Le premier ministre Stephen Harper a en effet refusé mercredi sa démission. Une jeune attachée politique a toutefois payé pour la bourde. «Les procédures n'ont pas été suivies dans ce cas. L'individu a pris ses responsabilités», a déclaré Mme Raitt, pendant la période des questions.
A Québec, où il annonçait un investissement, M. Harper a maintenu que l'oubli n'était pas le fait de la ministre elle-même. Il a néanmoins promis qu'il y aurait des «changements» suite à cette gaffe. Il n'a pas précisé sa pensée ou donné de détails sur ce qu'il envisageait.
Cette réaction du gouvernement n'a pas satisfait les partis d'opposition, qui reprochent aux conservateurs d'avoir transformé un employé junior en bouc émissaire.
Pour le critique libéral en matière de Ressources naturelles, David McGuinty, cette gaffe est la plus récente démonstration de l'incompétence d'une ministre qui a déjà du mal à gérer la crise des isotopes médicaux et la privatisation partielle d'EACL.
Libéraux, bloquistes et néo-démocrates ont d'autre part rappelé que l'ancien ministre des Affaires étrangères et député de Beauce, Maxime Bernier, a été forcé de démissionner pour une histoire semblable, il y a à peine un an.
Le parti de Michael Ignatieff a même fait parvenir aux médias un florilège de déclarations faites par M. Harper au paroxysme de l'affaire Bernier-Couillard.
A l'époque, le chef conservateur affirmait que la démission de son ministre devait servir d'«avertissement» pour tous les ministres qui ne prenaient pas soin des documents classifiés dont ils étaient responsables.
Dans un guide à l'intention des membres de son cabinet datant de 2008, on peut d'ailleurs lire que «le premier ministre tient les ministres et ministres d'Etat responsables de la sécurité de leur personnel, de leurs bureaux, de même que des documents confidentiels du Conseil privé de la Reine pour le Canada et d'autres documents délicats sous leur garde.»
Pour le néo-démocrate Thomas Mulcair, en refusant de laisser partir Lisa Raitt, Stephen Harper n'a pas été équitable. «C'est deux poids, deux mesures», a-t-il fait valoir.
Le député d'Outremont a même laissé entendre que Stephen Harper avait été plus dur avec Maxime Bernier «parce qu'il vient du Québec». «Je ne vois strictement rien qui sépare les deux cas outre cela», a-t-il affirmé.
Son parti continue à réclamer la démission de la ministre, qui a fait son entrée au Parlement à la faveur de la dernière élection, l'automne dernier.
C'est aussi l'opinion du leader du Bloc québécois, Gilles Duceppe, qui accuse les conservateurs d'avoir manqué «carrément de dignité» en blâmant une employée, plutôt que la ministre Raitt. «Elle devrait démissionner, point à la ligne.
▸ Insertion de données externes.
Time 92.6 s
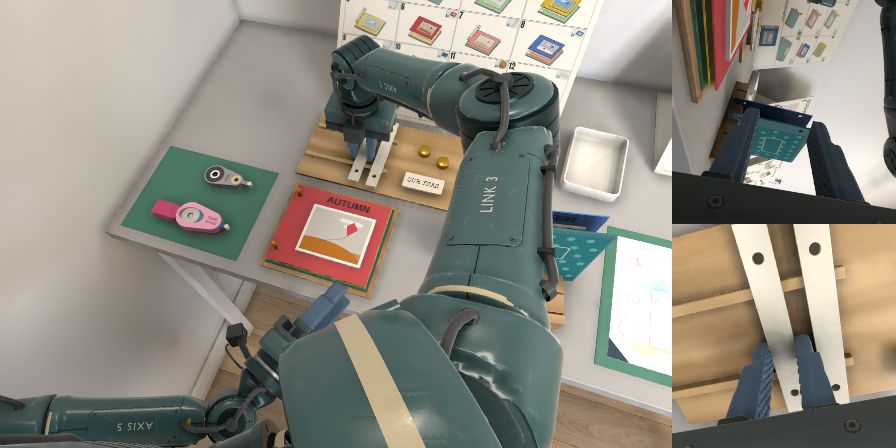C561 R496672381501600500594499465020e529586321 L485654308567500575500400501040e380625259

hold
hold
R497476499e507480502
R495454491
C'est elle qui est responsable, ce n'est pas un adjoint», a-t-il martelé.
En matinée, le bureau du premier ministre Stephen Harper avait laissé savoir qu'il avait institué une enquête afin de déterminer comment ces documents de grande importance avaient pu être oubliés pendant six jours dans la salle de nouvelles de la station.
D'après CTV, ces documents indiqueraient notamment qu'Ottawa a consenti un montant de 72 millions $ à EACL pour maintenir la production d'isotopes médicaux à Chalk River.
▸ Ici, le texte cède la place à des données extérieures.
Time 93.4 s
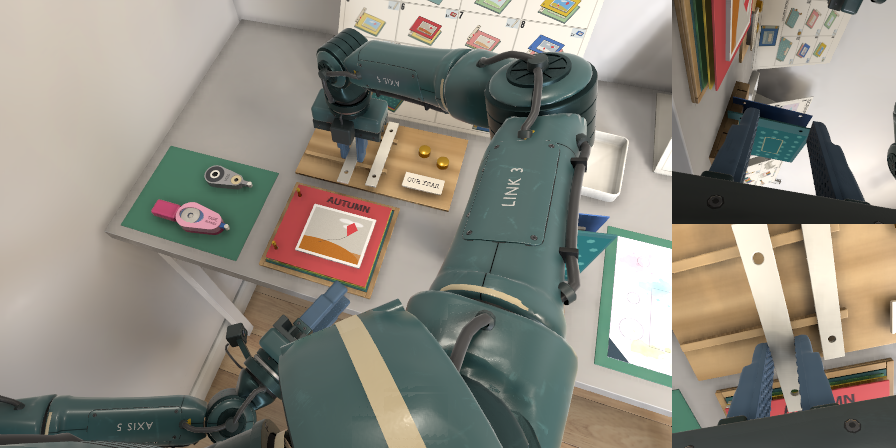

Une note écrite du document indiquerait également que depuis 2006, l'agence fédérale aurait reçu plus de 1,7 milliard $ en financement de la part du gouvernement fédéral.
Les documents ont été récupérés par le gouvernement fédéral mercredi matin, une douzaine d'heures après la diffusion d'un reportage sur l'incident.
La plupart des collègues conservateurs de Lisa Raitt lui ont témoigné publiquement leur appui, mercredi. Seul Maxime Bernier a émis des doutes et laissé entendre qu'elle devrait peut-être renoncer à son portefeuille.
«Je pense qu'elle a un bon jugement. Je pense qu'elle devrait utiliser son jugement comme je l'ai fait dans les circonstances», a-t-il déclaré.
Le réacteur de Chalk River a été fermé au mois de mai en raison d'une fuite importante d'eau lourde. EACL a récemment annoncé qu'il sera hors service pendant au moins trois mois en raison de réparations.